Rechtspraak
Rechtbank Noord-Nederland (Locatie Groningen), 15 december 2011
ECLI:NL:RBGRO:2011:BU9709
werkneemster/werkgever
Werkneemster is op 4 januari 2010 in dienst getreden in de functie van medewerker receptie. Op de arbeidsovereenkomst is de CAO voor het horeca- en aanverwante bedrijf van toepassing. Werkneemster heeft per 1 april 2011 het dienstverband beëindigd. Thans vordert werkneemster achterstallig loon. Zij stelt dat bij de eindafrekening te weinig loon is betaald. Er is uitbetaald volgens een gedateerde loontabel, de periodieke loonsverhoging is gecorrigeerd en de feestdagentoeslag is ten onrechte verrekend met plus- en minuren, aldus werkneemster.

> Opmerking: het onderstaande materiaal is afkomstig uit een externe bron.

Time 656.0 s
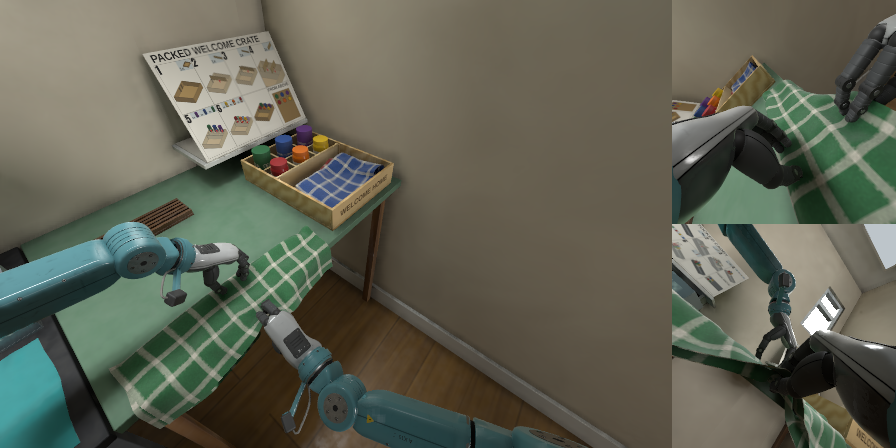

De kantonrechter oordeelt als volgt. De betaling op grond van de gedateerde loontabel is door werkgever gecorrigeerd, maar hierop zijn de loonsverhoging en eindejaarsuitkering in mindering gebracht. Ondanks het feit dat werkneemster, zoals in de cao is bepaald, geen vol jaar in dienst is geweest, heeft werkgever toch de loonsverhoging en eindejaarsuitkering uitbetaald. Artikel 2 lid 5 van de cao bepaalt dat de cao een minimumkarakter heeft en dat wil zeggen dat minimaal de in de cao opgenomen bepalingen moeten worden toegepast. Volgens vaste jurisprudentie (HR 8 april 2011, LJN BP0580) kenmerkt een minimum-cao zich hierin dat collectief is afgesproken dat het de werknemer en de werkgever vrijstaat om voor de werknemer gunstiger individuele afspraken te maken dan die welke reeds gelden op basis van de cao. De uitbetaalde loonsverhoging en eindejaarsuitkering zijn derhalve niet onverschuldigd betaald, waardoor werkgever dit bedrag ten onrechte op de eindafrekening in mindering heeft gebracht.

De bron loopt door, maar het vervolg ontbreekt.